I acknowledge that lessons must and will be learned for us all. The Covid inquiry has two key aims: to understand the facts and to learn lessons from the pandemic. Although the timing is up to the chair of the inquiry, those are the fundamental things we must all address. It is expected that government departments also conduct post-legislative scrutiny on government legislation within three to five years of the Act obtaining Royal Assent. This will be another opportunity for further lessons to be learned.

Nothing is perfect, and certainly Governments are not perfect. In this extraordinary situation throughout the pandemic, to aid parliamentary scrutiny, the Government maintained a constant dialogue with parliamentarians, making regular Statements in both Houses. Since March 2020, in both Houses, the Department of Health and Social Care has led on 56 Oral Statements, 14 general debates, five Lords debates, 113 SIs, 53 Oral Questions, 28 Lords Topical Questions and so on. This engagement with the House was supplemented by regular No. 10 press briefings—about which some have complained—including direct questions from members of the public.

I agree that here too there are lessons to be learned, and your Lordships’ report will be a document of lasting relevance. The Government will always endeavour to provide opportunities for pre-legislative scrutiny. We firmly believe that decisions are made stronger through scrutiny and debate. Any changes to the public health Act or other emergency legislation, such as the Civil Contingencies Act, will be subject to parliamentary scrutiny.

In conclusion, I thank your Lordships again for your valuable contributions in this debate. As we move forward from the response to Covid-19 it is crucial that we learn lessons wherever possible and ensure that our democratic values and our love of liberty are upheld. I reiterate my thanks to the Constitution Committee, which produced these reports, and those who have continued to uphold the values of this House in scrutinising the work of the Government. Any Government is stronger for facing your Lordships’ House.

The Government remain fully committed to ensuring that Parliament has ample opportunities to scrutinise the actions taken during the pandemic and our continuing approach to emergency legislation. Emergency powers and temporary legislation must always be used with the utmost discretion. They should be effective but proportionate to the circumstances that present themselves. That is the challenge that your Lordships’ Constitution Committee has added to; that is the affirmation I make from the Dispatch Box.

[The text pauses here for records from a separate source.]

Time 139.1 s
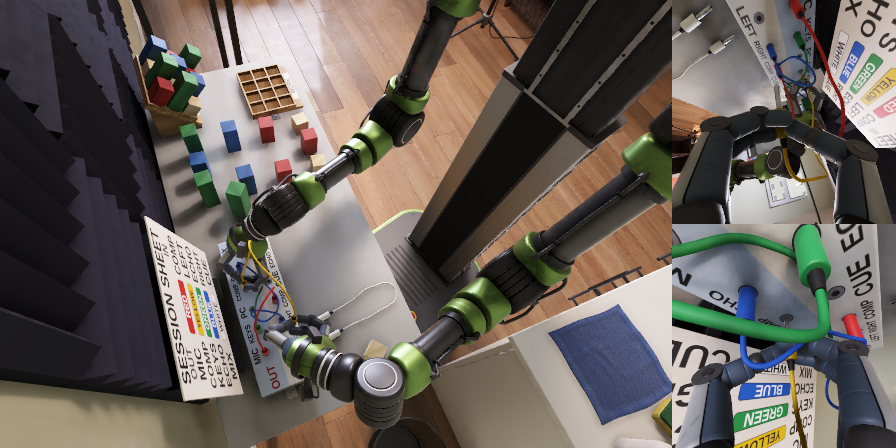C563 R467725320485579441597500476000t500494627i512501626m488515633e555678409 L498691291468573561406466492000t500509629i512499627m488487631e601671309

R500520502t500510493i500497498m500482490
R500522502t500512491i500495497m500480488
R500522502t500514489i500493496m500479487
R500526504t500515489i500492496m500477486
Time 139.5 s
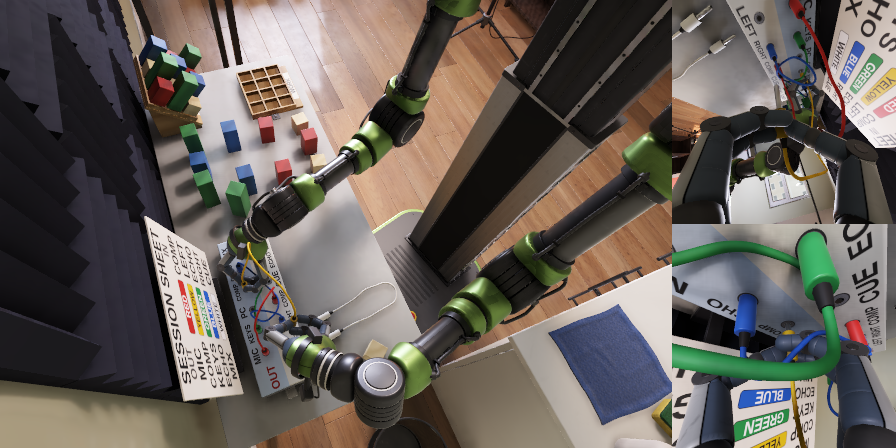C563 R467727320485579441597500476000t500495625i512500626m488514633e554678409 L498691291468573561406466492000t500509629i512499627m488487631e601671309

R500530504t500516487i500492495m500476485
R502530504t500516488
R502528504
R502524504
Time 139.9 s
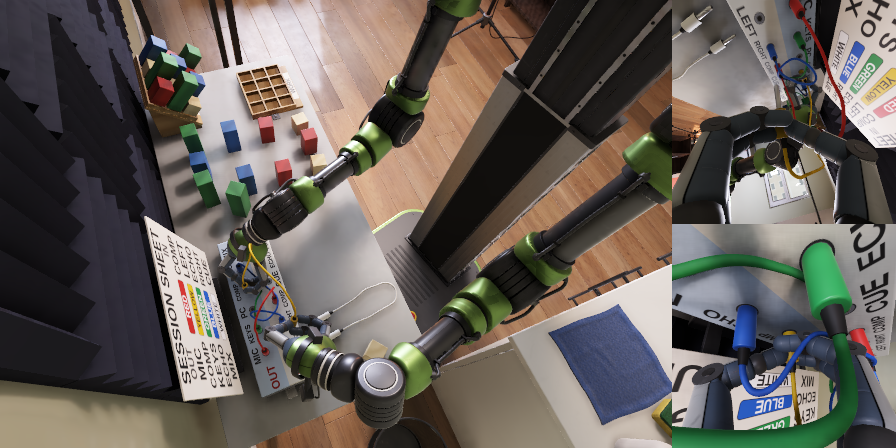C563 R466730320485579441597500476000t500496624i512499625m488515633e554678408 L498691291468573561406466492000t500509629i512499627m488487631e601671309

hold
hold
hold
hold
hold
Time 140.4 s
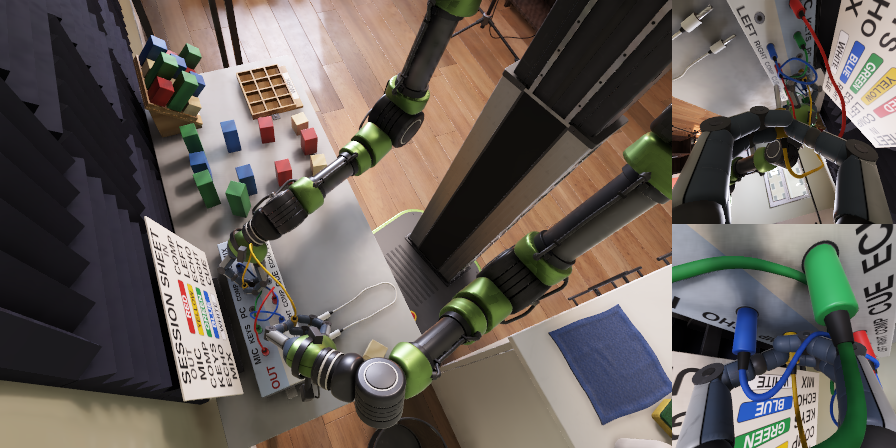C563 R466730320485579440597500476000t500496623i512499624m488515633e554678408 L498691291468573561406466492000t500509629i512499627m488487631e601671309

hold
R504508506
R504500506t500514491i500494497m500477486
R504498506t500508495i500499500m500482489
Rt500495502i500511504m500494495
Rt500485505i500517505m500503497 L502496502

The Government will continue work to ensure that the correct legislative vehicles are in place to deal with any emergency scenario that presents itself. This includes retaining the Part 2 powers in the Civil Contingencies Act as an option of last resort while keeping other options with which to react to specific issues. Any changes to legislation, powers or the processes by which we use them will always be subject to parliamentary scrutiny, and the Government, whatever their past failings and whatever the difficulties of the situation we went through, achieved many things for this country in responding to this unprecedented pandemic and led us through difficult circumstances into what we hope are better times. We will always endeavour to provide opportunities for pre and post-legislative scrutiny.